Very young kids have relatively immature immune systems (given their limited exposures), and so they may not mount such a severe immune response to the virus.

It reminds me a bit of food allergies--the initial cause (I.e. peanuts) isn't necessarily dangerous, but the immune response itself can be fatal. In the same way, the respiratory effects of COVID might not be as dangerous as the immune response that it initiates. Little babies don't have food allergies because their immune systems are very immature; similarly, even if they catch COVID, they don't appear to mount the same catastrophic, harmful immune response. That's part of the reason why scientists are studying immunosuppresent drugs (steroids, chloroquine, and hydroxychloroquine) as treatments for COVID.

Severe COVID cases also seem to result in coagulopathy and uncontrolled clotting. This is just conjecture (I don't have any evidence to support it), but it would make sense to me that kids are a lower risk for clotting and coagulopathy simply because their CV systems are younger and healthier, with less plaque in their blood vessels overall.

Regardless, I don't think that giving older people blood from younger people would be helpful. Perhaps if we can get the blood of people who have been infected and have subsequently recovered, then we could spin it down to isolate their antibodies and infuse it as IgG?

Specializes in NICU, PICU, Transport, L&D, Hospice.
1 hour ago, adventure_rn said:

My understanding is that it has to do with kids' more immature, naive immune systems.

In adults with COVID-19, there's the initial respiratory assault, followed by a systemic immune response which harms the rest of your organ systems (heart, kidneys, etc.) and causes multi-system organ dysfunction. The sequelae remind me of a cytokine storm.

https://www.nature.com/articles/d41586-020-01056-7

https://www.newscientist.com/term/cytokine-storm/

Very young kids have relatively immature immune systems (given their limited exposures), and so they may not mount such a severe immune response to the virus.

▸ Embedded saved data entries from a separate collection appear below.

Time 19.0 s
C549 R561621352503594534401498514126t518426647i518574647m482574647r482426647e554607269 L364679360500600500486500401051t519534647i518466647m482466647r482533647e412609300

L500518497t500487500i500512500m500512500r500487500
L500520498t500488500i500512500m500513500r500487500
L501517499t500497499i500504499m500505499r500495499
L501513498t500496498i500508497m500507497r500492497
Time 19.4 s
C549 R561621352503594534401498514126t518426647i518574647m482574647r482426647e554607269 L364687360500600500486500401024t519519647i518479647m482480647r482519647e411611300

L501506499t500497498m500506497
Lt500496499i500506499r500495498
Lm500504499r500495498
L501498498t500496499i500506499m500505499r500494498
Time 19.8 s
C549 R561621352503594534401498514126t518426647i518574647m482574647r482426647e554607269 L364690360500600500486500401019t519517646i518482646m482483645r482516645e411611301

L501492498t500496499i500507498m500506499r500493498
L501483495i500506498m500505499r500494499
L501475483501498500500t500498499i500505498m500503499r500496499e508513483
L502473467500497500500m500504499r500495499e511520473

It reminds me a bit of food allergies--the initial cause (I.e. peanuts) isn't necessarily dangerous, but the immune response itself can be fatal. In the same way, the respiratory effects of COVID might not be as dangerous as the immune response that it initiates. Little babies don't have food allergies because their immune systems are very immature; similarly, even if they catch COVID, they don't appear to mount the same catastrophic, harmful immune response. That's part of the reason why scientists are studying immunosuppresent drugs (steroids, chloroquine, and hydroxychloroquine) as treatments for COVID.

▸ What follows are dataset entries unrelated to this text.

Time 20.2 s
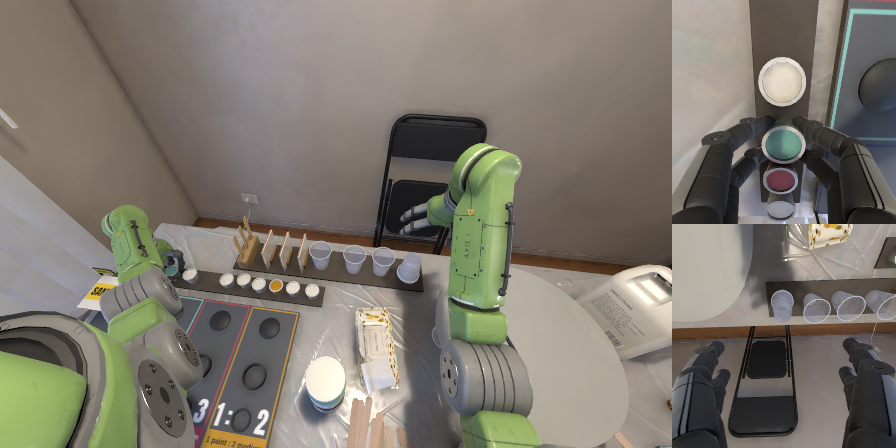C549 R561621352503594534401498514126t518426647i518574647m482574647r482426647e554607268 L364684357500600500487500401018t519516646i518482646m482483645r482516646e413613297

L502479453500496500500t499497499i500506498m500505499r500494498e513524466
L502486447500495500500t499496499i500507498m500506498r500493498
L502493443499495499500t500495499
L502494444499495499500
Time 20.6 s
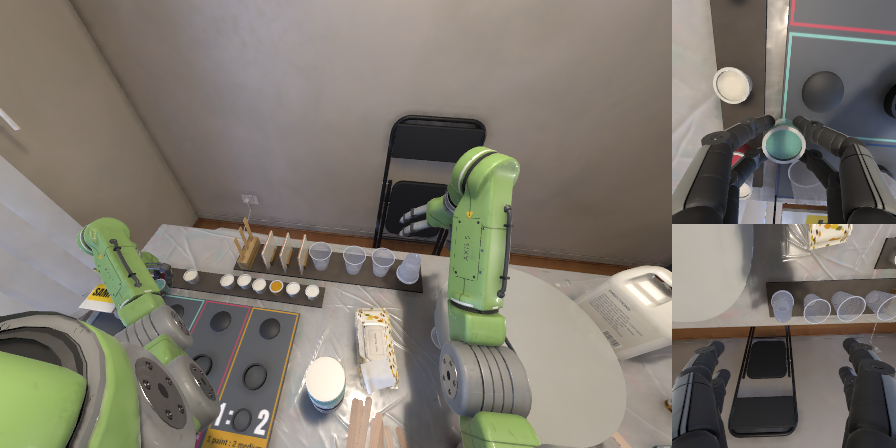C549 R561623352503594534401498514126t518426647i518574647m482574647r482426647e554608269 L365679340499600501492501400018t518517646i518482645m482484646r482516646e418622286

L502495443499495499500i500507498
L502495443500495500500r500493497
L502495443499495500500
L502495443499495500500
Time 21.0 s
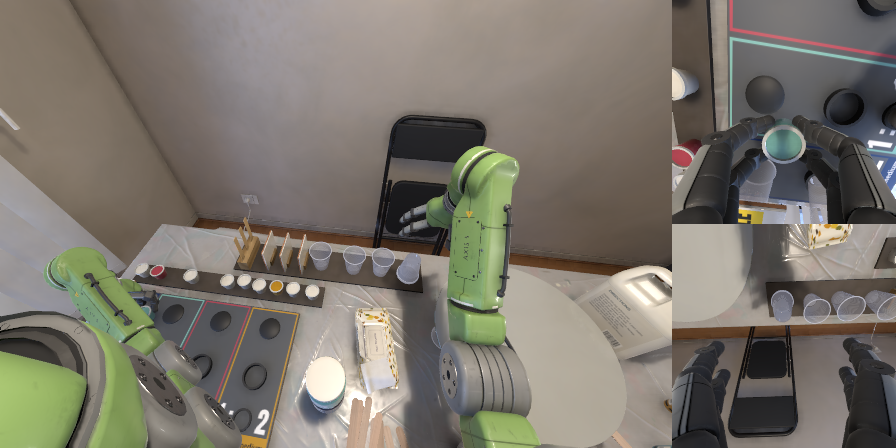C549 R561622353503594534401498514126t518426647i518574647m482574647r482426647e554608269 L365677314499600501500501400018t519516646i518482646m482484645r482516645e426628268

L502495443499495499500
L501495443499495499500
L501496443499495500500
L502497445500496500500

Severe COVID cases also seem to result in coagulopathy and uncontrolled clotting. This is just conjecture (I don't have any evidence to support it), but it would make sense to me that kids are a lower risk for clotting and coagulopathy simply because their CV systems are younger and healthier, with less plaque in their blood vessels overall.

Regardless, I don't think that giving older people blood from younger people would be helpful. Perhaps if we can get the blood of people who have been infected and have subsequently recovered, then we could spin it down to isolate their antibodies and infuse it as IgG?

This is what I understood too about heightened immune response. It will be interesting to watch treatment protocols evolve. We're starting to get a clearer picture of how we die from this...it's not pretty.

I sure hope some immunoglobulin therapy is useful.